Going directly after business users is not as easy as it sounds, however, according to Bryant, who says small companies usually have at least one technically-savvy employee who becomes a trusted advisor of sorts.
“Where the IT manager comes in is that they’re more likely to be reading the blogs or Business 2.0,” he says. “It’s much easier for us to get buzz that someone like a CIO is going to see than someone like an end user.”
Rudyk says it has become a religion among many Web 2.0 companies not to darken their marketing strategy with traditional outreach techniques, but it’s important that they don’t ignore avenues that could get their products used. More traditional companies like Microsoft and HP are starting to adopt Web 2.0 as a means to get their message out, but Web 2.0 firms should be similarly open-minded to tried-and-tested marketing techniques as well.
“I don’t know if it’s a form of arrogance or something that gets engrained in the culture of those companies, but they’ll brag about how they’ve never paid a PR firm or spent on traditional advertising,” he says. “At some point, you have to get out of the basement with your buddies and become a real company. The reason there still are trade shows and direct marketing lists is because they still work.”
Some Web 2.0 companies are changing tactics as they become more mature. Like its peers, Toronto-based BlogMatrix gained attention through its executive team’s professional contacts. Three years after it was founded, the company is now developing a more aggressive go-to-market strategy for its products, which facilitate corporate blogging projects, as well as podcasts and Webcasts. For the first time, for instance, BlogMatrix will be hiring a sales force, and will partner with service providers in vertical markets that would offer its products like a reseller might.
“We want to accelerate our sales,” says David Janes, BlogMatrix’s founder and president. “I didn’t want to be the company that’s bleeding until it’s bought by Yahoo! Having a reasonable number of mid-level and large customers has always been appealing to us. The revenue is predictable, we’re not trying to get five dollars out of some guy who may not have it.”

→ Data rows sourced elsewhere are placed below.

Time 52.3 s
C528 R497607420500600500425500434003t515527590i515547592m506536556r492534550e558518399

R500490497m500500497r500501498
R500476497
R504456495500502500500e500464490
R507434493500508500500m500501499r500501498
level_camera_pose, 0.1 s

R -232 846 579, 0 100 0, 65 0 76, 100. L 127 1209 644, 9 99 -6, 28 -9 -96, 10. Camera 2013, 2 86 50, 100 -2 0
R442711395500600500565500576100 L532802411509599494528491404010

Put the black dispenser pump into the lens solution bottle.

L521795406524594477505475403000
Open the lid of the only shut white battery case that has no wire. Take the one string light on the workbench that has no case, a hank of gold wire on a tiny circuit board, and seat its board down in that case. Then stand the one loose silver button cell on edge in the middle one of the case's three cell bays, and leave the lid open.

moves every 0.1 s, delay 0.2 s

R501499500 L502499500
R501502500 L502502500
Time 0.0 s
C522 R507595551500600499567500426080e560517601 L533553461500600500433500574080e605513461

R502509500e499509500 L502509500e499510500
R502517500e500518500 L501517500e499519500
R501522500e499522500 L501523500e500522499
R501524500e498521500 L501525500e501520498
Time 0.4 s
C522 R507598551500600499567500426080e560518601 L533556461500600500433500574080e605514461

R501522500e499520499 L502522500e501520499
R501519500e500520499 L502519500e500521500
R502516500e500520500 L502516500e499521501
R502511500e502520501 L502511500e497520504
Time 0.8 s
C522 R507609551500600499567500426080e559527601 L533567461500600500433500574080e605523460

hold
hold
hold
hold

As the sales process becomes more refined, so might the product cycles. Buterin says Wild Apricot originally started out with 300 features, which made it hard to test properly, but user feedback allows the firm to make changes on the fly.
“We don’t have one long development cycle. We can release a product at any moment,” he says. “The sooner you put it out to market, the better equipped to understand what people what you want to do.”
Rudyk says that model works in the early days, but not necessarily once a company’s product or service takes off.
“We’ve actually seen a couple of our clients back away from, ‘We must release something every two weeks,’” he says. “Once the software evolves and you’ve taken in 150 feature requests, suddenly you’ve got a code base that has some interdependencies.”
Even if they eventually set up regular sales and marketing departments, Bryant says the economics of Web 2.0 create unheard-of opportunities for new entrants.
“In the history of enterprise software, you can see it starting out with real direct sales, where someone’s got to go in and meet with the CIO and make the expensive sales,” he said. “Then you’ve got someone like Salesforce.com, which has a huge telesales organization. That would just be impossible at the price point that we’re trying to hit.
“You get down to a point where you’re marketing primarily through blogs and offering substantially the same class of software,” he adds. “As the means to go to market gets cheaper, the price point for the software can come down a lot too. That opens it up to a much larger range of businesses.”